He sido estudiante, y como tal, vivido lejos del hogar familiar durante una buena cantidad de años. Al menos el tiempo suficiente como para haber conocido a todo tipo de personas –y a algunos personajes- . Pero una de las lecciones más importantes sobre mascotas me la enseñaron unos gatos.
Vaya por delante que, aunque me parecen la quintaesencia de la elegancia, aunque no soy de los que juzgan a toda la “gatunidad” por un animal arisco o demasiado independiente, yo no tendría un gato como mascota. Tal vez dentro de unos párrafos entiendas por qué.
Veamos: Salamanca. Piso de estudiantes. Cinco chicos, dos de ellos con su pareja, conviviendo. En él, mi Draco –perro-, mis Bryan y Lady –periquitos- y hasta dieciocho gatos de diferentes razas. Has leído bien: dieciocho gatos.
Su dueña (no recuerdo ni me importa no hacerlo, cómo se llama) era una apasionada absoluta de los gatos. Tanto, que cada vez que se topaba con un gato callejero se lo llevaba a casa… Y se olvidaba de castrar a algunos de ellos.

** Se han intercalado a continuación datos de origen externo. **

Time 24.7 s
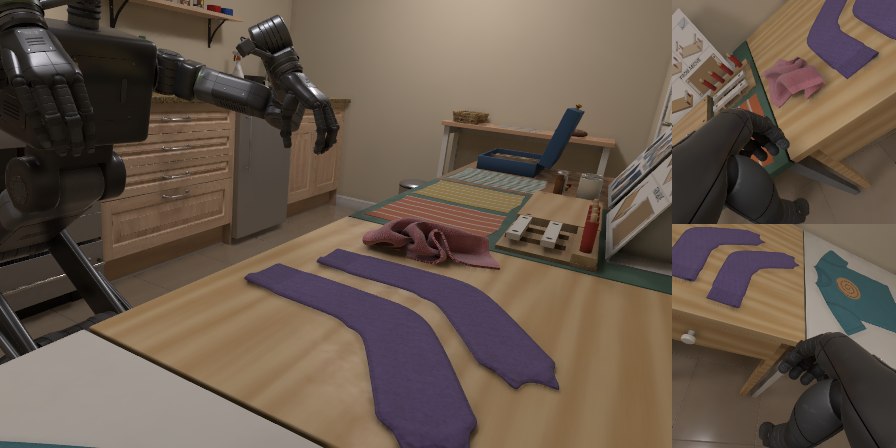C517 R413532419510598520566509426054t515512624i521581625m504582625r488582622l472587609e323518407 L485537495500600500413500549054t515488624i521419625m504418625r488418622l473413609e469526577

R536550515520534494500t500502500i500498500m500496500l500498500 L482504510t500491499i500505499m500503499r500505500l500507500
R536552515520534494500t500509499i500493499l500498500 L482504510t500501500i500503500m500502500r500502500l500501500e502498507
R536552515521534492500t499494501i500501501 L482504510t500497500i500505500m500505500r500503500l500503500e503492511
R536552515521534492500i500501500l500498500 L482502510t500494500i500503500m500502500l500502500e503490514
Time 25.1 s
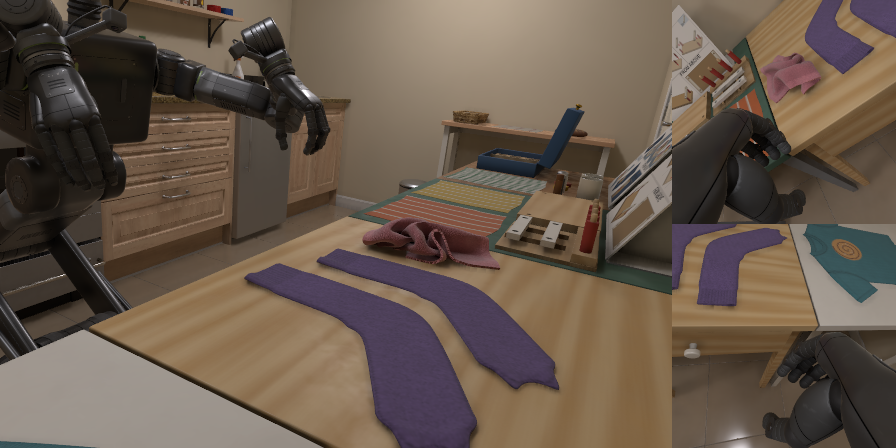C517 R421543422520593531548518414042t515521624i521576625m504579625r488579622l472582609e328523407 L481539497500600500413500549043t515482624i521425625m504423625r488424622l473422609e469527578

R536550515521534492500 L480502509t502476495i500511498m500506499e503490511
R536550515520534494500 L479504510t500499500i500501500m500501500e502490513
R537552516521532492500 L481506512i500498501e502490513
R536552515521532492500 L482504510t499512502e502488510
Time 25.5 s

Cabe añadir que los animales vivían, con esta chica y con su novio, en una sola habitación, de modo que, salvo en alguna rara ocasión en la que se escapaban, los animalitos, pobres, no molestaban a nadie. Dieciocho gatos y dos humanos. Podría muy bien ser el título de una comedia, si no fuera porque el tema es serio.
No quiero pensar en el aire que la parejita debía respirar cuando recuerdo el olor que salía del cuarto cada vez que entraban o salían de él (sólo ellos se aventuraban a hacerlo). Y, más allá del terrible pestazo, pensemos que, por boyante que sea, una economía estudiantil no basta para sostener a una manada tan amplia:
Si pretendían cumplir, no ya con las vacunaciones y las medicinas necesarias, sino con la mera necesidad de alimentarse de los gatos, los que no iban a comer serían ellos. Además, ¿cómo se puede dividir el cariño y la educación que precisa una mascota entre dieciocho? ¿Los juntaban en un aula y les daban una clase de orinar en la arena?
En fin, que está muy bien apasionarse con uno u otro animal, pero el exceso siempre es malo. Cada vez que recuerdo cuánto me gustaría tener seis o siete perros, recuerdo los gatos de aquel piso y pienso si podría atenderlos a todos… y mis ilusiones se reducen entonces a tener uno grandote y tranquilo.